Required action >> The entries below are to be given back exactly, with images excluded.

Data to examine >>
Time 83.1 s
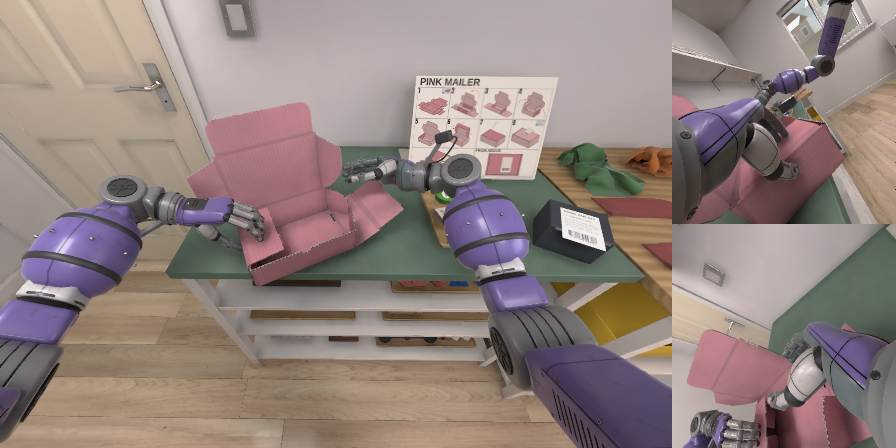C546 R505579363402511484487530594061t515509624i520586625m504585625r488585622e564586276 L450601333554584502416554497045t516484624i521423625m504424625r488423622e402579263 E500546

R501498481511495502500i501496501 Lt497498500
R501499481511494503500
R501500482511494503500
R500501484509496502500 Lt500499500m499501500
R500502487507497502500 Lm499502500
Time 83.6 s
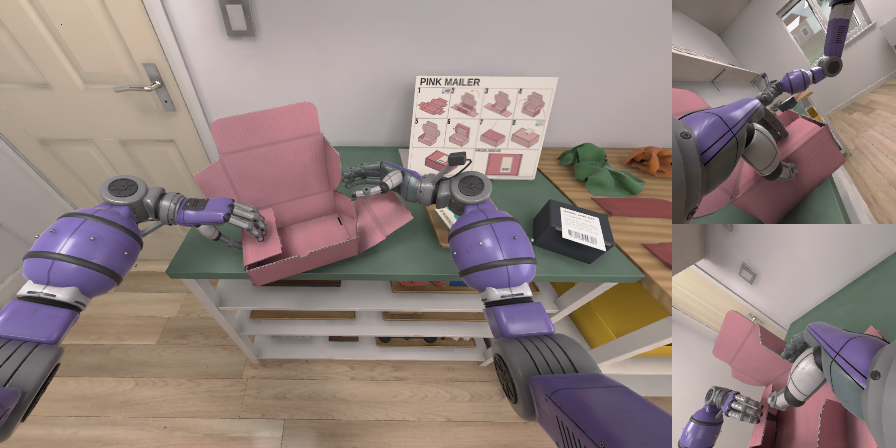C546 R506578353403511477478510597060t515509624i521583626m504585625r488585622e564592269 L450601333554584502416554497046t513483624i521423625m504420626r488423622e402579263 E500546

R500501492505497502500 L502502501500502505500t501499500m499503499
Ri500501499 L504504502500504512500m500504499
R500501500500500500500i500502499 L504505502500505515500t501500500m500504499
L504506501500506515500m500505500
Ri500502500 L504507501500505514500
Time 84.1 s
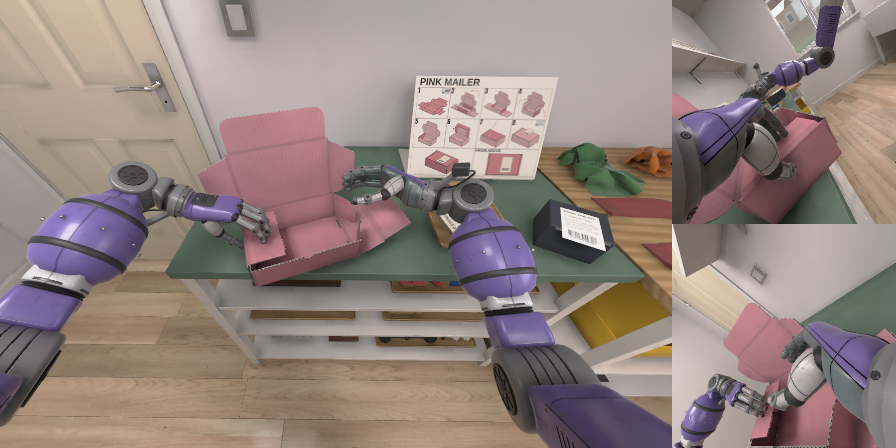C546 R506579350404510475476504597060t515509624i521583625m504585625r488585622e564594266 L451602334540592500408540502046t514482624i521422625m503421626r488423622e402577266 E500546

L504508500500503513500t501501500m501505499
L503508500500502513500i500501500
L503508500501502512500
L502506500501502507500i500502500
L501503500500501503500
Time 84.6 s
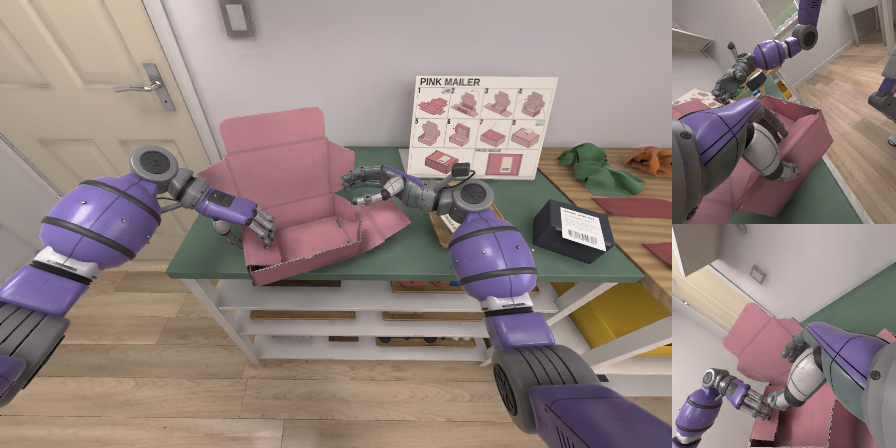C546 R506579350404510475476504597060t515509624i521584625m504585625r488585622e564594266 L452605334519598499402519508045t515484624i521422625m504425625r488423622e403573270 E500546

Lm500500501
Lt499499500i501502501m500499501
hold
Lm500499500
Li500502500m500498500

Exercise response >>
Time 83.1 s
C546 R505579363402511484487530594061t515509624i520586625m504585625r488585622e564586276 L450601333554584502416554497045t516484624i521423625m504424625r488423622e402579263 E500546

R501498481511495502500i501496501 Lt497498500
R501499481511494503500
R501500482511494503500
R500501484509496502500 Lt500499500m499501500
R500502487507497502500 Lm499502500
Time 83.6 s
C546 R506578353403511477478510597060t515509624i521583626m504585625r488585622e564592269 L450601333554584502416554497046t513483624i521423625m504420626r488423622e402579263 E500546

R500501492505497502500 L502502501500502505500t501499500m499503499
Ri500501499 L504504502500504512500m500504499
R500501500500500500500i500502499 L504505502500505515500t501500500m500504499
L504506501500506515500m500505500
Ri500502500 L504507501500505514500
Time 84.1 s
C546 R506579350404510475476504597060t515509624i521583625m504585625r488585622e564594266 L451602334540592500408540502046t514482624i521422625m503421626r488423622e402577266 E500546

L504508500500503513500t501501500m501505499
L503508500500502513500i500501500
L503508500501502512500
L502506500501502507500i500502500
L501503500500501503500
Time 84.6 s
C546 R506579350404510475476504597060t515509624i521584625m504585625r488585622e564594266 L452605334519598499402519508045t515484624i521422625m504425625r488423622e403573270 E500546

Lm500500501
Lt499499500i501502501m500499501
hold
Lm500499500
Li500502500m500498500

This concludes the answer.